Inhibition of nitric oxide synthesis following severe hypoxia-ischemia restores autoregulation of cerebral blood flow in newborn lambs

Abstract

Birth asphyxia impairs the autoregulatory ability of the cerebral blood flow. Inappropriate synthesis of vasodilatory nitric oxide may be important in this respect. We investigated if nitric oxide synthesis inhibition by N^ω-nitro-l-arginine (NLA) could restore cerebral autoregulation after severe hypoxia-ischemia (HI). HI was induced in 15 newborn lambs. Cerebral blood flow (carotid artery blood flow [ml/min]: Q_car) and mean aortic blood pressure [mmHg]: MABP) were measured over a 30 min period before HI (pre-HI), 0–30 min after completion of HI (0–30 post-HI) and from 60 to 120 min post-HI (60–120 post-HI). Immediately after completion of HI, 5 lambs received a placebo (PLAC), 5 low dose NLA (10 mg/kg/iv: NLA-10) and 5 high dose NLA (40 mg/kg/iv: NLA-40). Pre-HI, all groups showed cerebral autoregulation with an upper limit of regulatory ability between 75 and 90 mm Hg. At 0–30 post-HI, all groups lacked autoregulatory ability of the cerebral vascular bed and showed an aortic blood pressure-passive Q_car. At 60–120 post-HI autoregulation was restored in NLA-10 and NLA-40-treated lambs (upper limit of autoregulation was shifted to higher MABP in NLA40-treated lambs), but not in placebo-treated lambs. At 60–120 post-HI MABP was higher in both NLA-groups than in PLAC group (83±15 [NLA-10] and 78±14 [NLA-40] vs. 65±9 mmHg [PLAC], P<0.05). We conclude that severe HI in newborn lambs induces impairment of the autoregulatory ability of the cerebral vascular bed. Even low-dose nitric oxide-synthesis inhibition started upon reperfusion restored autoregulation, suggesting a role for nitric oxide-induced vasodilation in the impairment of autoregulation of the cerebral blood flow after birth asphyxia.

Introduction

Following severe perinatal hypoxia-ischemia (birth asphyxia) the autoregulatory ability of the neonatal cerebral vascular bed is often impaired [1], [2]. There is an increasing body of evidence that excess production of nitric oxide is important in this respect because of its strong vasodilatory action [3], [4]. Earlier studies in newborn animals reported indeed an substantial increase of nitric oxide during, especially following reperfusion and reoxygenation after perinatal hypoxia and ischemia [5], [6], [7]. Since an appropriate cerebral perfusion is mandatory to prevent further brain damage in the early post-hypoxic-ischemic period, prompt recovery of the autoregulatory ability of the cerebral vascular bed is essential.

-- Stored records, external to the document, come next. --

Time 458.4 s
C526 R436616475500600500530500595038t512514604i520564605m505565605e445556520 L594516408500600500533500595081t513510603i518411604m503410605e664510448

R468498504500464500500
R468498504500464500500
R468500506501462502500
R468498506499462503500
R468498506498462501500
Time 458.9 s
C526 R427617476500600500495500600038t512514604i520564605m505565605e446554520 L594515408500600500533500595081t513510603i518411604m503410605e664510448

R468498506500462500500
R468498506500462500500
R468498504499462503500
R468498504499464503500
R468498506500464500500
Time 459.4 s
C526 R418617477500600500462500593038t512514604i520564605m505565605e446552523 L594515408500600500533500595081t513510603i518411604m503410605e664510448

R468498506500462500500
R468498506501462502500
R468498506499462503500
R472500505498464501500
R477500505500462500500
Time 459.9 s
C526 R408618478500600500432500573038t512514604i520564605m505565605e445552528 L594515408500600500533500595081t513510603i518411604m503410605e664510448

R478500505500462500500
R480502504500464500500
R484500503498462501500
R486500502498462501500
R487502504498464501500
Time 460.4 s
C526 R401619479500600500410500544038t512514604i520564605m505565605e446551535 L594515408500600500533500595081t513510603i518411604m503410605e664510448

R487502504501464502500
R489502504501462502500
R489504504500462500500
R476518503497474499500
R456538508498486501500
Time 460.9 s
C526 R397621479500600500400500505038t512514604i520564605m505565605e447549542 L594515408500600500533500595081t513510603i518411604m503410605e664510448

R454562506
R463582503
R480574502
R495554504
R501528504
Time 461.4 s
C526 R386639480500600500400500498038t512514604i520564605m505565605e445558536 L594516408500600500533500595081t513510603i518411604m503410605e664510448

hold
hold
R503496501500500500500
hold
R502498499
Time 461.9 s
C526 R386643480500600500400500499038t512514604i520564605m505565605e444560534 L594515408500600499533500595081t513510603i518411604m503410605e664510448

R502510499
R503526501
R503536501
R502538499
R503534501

In the present study we investigated whether or not inhibition of nitric oxide synthesis upon reperfusion and reoxygenation after severe hypoxia-ischemia in newborn lambs restores cerebral blood flow autoregulation in the early post-ictal period. We hypothesized that NLA restores post-hypoxia-ischemia autoregulatory ability of the cerebral vascular bed. Inhibition of nitric oxide synthesis was performed with an analog of l-arginine (the precursor of nitric oxide), N^ω-Nitro-l-Arginine (NLA), which is a non-selective nitric oxide synthase inhibitor. Since nitric oxide has also a physiological role [8], [9] and recent studies suggested that partial rather than total nitric oxide synthase inhibition shows a neuroprotective effect after hypoxia-ischemia [10], [11], we divided our treatment group into a low dose (10 mg NLA/kg: partial nitric oxide synthase inhibition) and a high dose (40 mg NLA/kg: total nitric oxide synthase inhibition [12]) subgroup.